By Michael Crumpler
The White Church, as opposed to The Black Church, is a peculiar place. What exactly is it? If The Black Church is the seed of black liberation, what is The White Church? I grew up in The Black Church, although I did not know it at the time. Growing up, it was just church. It was where we went on Sunday…to pray, to praise, to repent, to forgive and be forgiven. There were ushers, a choir, the amen corner, the deacon board, and the preacher. It was as familiar as the classroom, the lunchroom, and the playground. We knew we were black. We knew we were at church. But we never referred to ourselves as The Black Church. To us, we were just church.
I didn’t learn about The Black Church until I started attending The White Church. I was 19. I had enlisted in the Air Force. I had accepted Jesus Christ as my personal Lord and Savior after hearing the preaching of a white chaplain while attending chapel in basic training. It wasn’t a black church, it wasn’t a white church, but it was chapel. I was inspired, I was convicted, I repented, I was redeemed.
When a white airman who had had a similar experience invited me to church, I went. As soon as I entered, I knew it was The White Church. There were no black people. I had never been to a church where there were no black people. The next Sunday morning, I wondered, Will I go back to The White Church, or shop around for regular (black) churches? I went back to The White Church….again and again. I joined The White Church, where I was weekly inspired, convicted, repented, and redeemed.
There were other experiences. As a black man at The White Church, I had to learn new music. I had to learn new rhythms. I had to learn new frames of reference...all white. It wasn’t bad music, rhythms, or references...but it was all white. Because it was church, I embraced it as good. “A Mighty Fortress is Our God”…good. Singing while standing still...proper. Martin Luther (not King, Jr.)…revered. None of which, had I experienced in The Black Church.
In The White Church, I learned that I could preach. I learned that I could teach. As a black preacher/teacher in The White Church, I was exceptional and unique...and I felt called to leave the Air Force to enroll in a Bible college and prepare for ministry. It was there that I learned about The Black Church. Yes, my white religious education taught me about The Black Church. It taught me that my Black Church experience was the anomaly and The White Church the norm. Sadly, I believed it.

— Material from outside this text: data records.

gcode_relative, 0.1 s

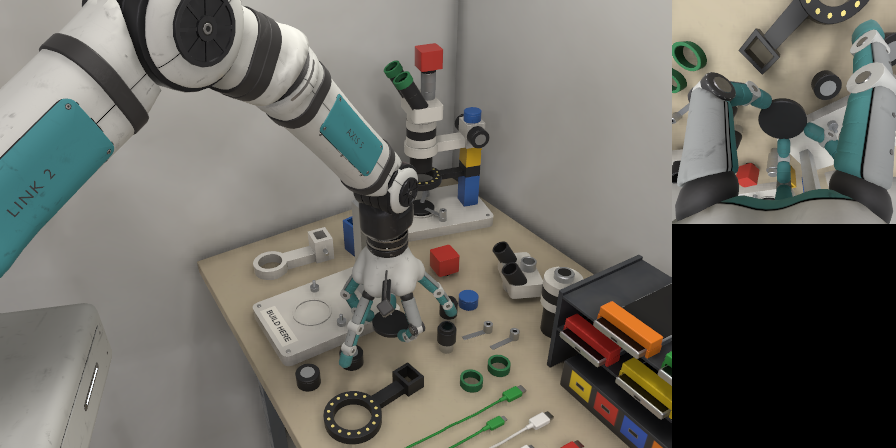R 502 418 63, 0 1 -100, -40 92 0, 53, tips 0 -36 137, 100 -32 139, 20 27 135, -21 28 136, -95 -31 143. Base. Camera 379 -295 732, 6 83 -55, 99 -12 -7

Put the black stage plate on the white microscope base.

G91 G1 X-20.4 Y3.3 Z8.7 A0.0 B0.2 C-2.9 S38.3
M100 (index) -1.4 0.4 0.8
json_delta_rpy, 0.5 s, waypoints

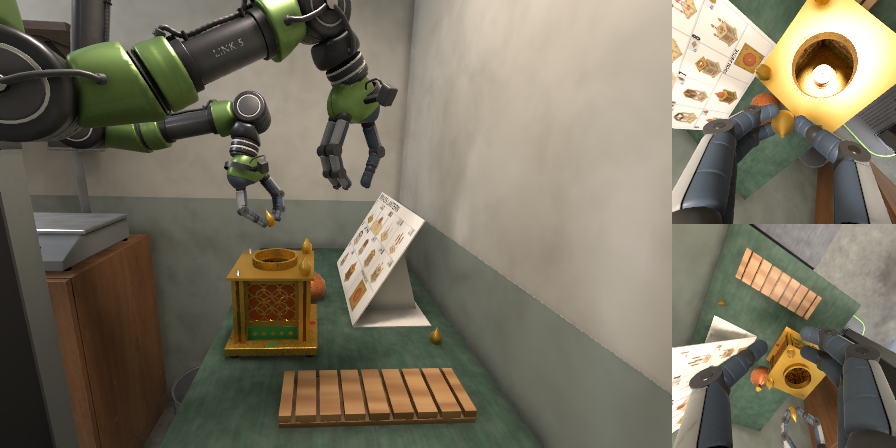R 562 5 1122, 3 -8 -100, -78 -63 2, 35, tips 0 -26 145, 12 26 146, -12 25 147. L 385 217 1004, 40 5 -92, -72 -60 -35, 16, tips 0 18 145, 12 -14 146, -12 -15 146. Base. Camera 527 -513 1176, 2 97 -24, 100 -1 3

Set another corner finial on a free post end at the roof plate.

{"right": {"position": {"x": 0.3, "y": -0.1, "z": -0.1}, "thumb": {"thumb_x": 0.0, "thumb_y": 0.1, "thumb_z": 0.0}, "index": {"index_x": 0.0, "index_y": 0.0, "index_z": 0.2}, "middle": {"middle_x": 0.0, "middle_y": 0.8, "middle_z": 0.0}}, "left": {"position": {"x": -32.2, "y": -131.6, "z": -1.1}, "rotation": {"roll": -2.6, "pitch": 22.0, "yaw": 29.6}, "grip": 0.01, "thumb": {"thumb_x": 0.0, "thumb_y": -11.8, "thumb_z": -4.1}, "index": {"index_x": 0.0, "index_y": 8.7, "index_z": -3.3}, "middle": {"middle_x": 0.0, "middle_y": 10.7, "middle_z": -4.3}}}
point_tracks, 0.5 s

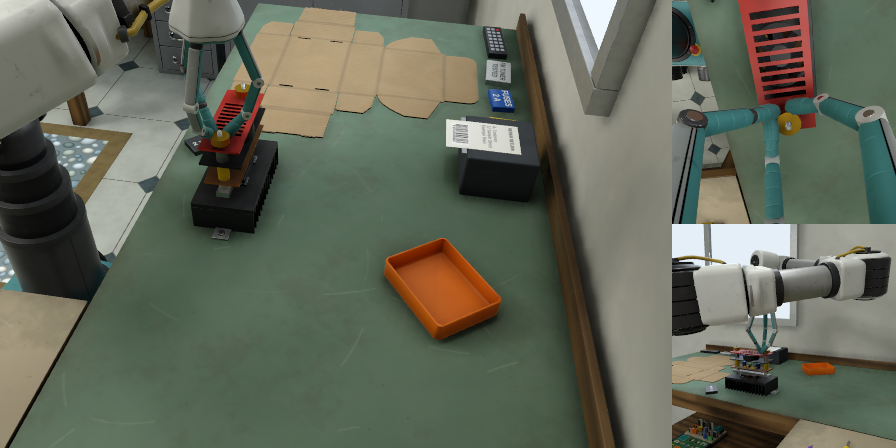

The Black Church is by definition a strange place in that its very existence developed in the context of the trauma, abuse, death, and horror of chattel slavery. The Black Church is a space of survival. It is the ground of all black being. It is the cornerstone of black viability. It is where generations of the African diaspora have found reliance and strength amid white American terror. As such, what is The White Church? What is the White Church for white people and what is The White Church for black people?
For me, it was a space of peace, a space where I believed all people could gather in solidarity. I believed it to be a place where people gather together under a common creed--not black, not white...not rich, not poor, but redeemed. I thought The White Church would be a colorful place where all races would gather together under One Lord, One Baptism, One Cup.
This is not the case.
In my experience, The White Church has been a constant mix of gladness and grief. I have loved the relaxing community and have appreciated the casual spirit of worship as expressed in the “come as you are” ethos. I love how The White Church has a way of anointing the secular and humanizing the sacred. The Black Church preached against my jeans, my gayness, and my rock music. The White Church welcomed and celebrated those things. In The Black Church, holiness and order are held in the highest regard. In The White Church kindness and politeness are the golden rule. For me, as a rebel and a queer, The White Church appealed to my effort to be the best version of whoever I wanted to be. And despite the cultural and racial dissonance, I find that to be extremely comforting. That feeling of bringing my personality and my sexuality into the church and having it affirmed and celebrated is precious and sacred. And for that reason, I have learned to tolerate The White Church with all its flaws and failings.
But, what about The Black Church? For me, The Black Church is really just church. It’s my home church. It’s the church of my heritage, the church of my ancestors, the root of my liberation, and the anchor of my soul. Whoever I am and all that I will ever be will forever be informed by The Black Church. For me, The Black Church is not a place, but a “charge to keep I have.” Its flaws and faults are not for me to condemn, for, whatever they might be, they are but byproducts of the larger white culture, The White Church that diminishes all that is black and privileges all that is white.
Rev. Michael J. Crumpler is an ordained minister in the United Church of Christ and serves as LGBTQ and Intercultural Programs Manager at the Unitarian Universalist Association. He lives in Harlem and is very active in social justice ministry at the historic Judson Memorial Church of New York City and the surrounding queer community. He is most passionate about intersectional ministry centered in blackness, queerness, HIV/AIDS, economic justice, and emotional well-being.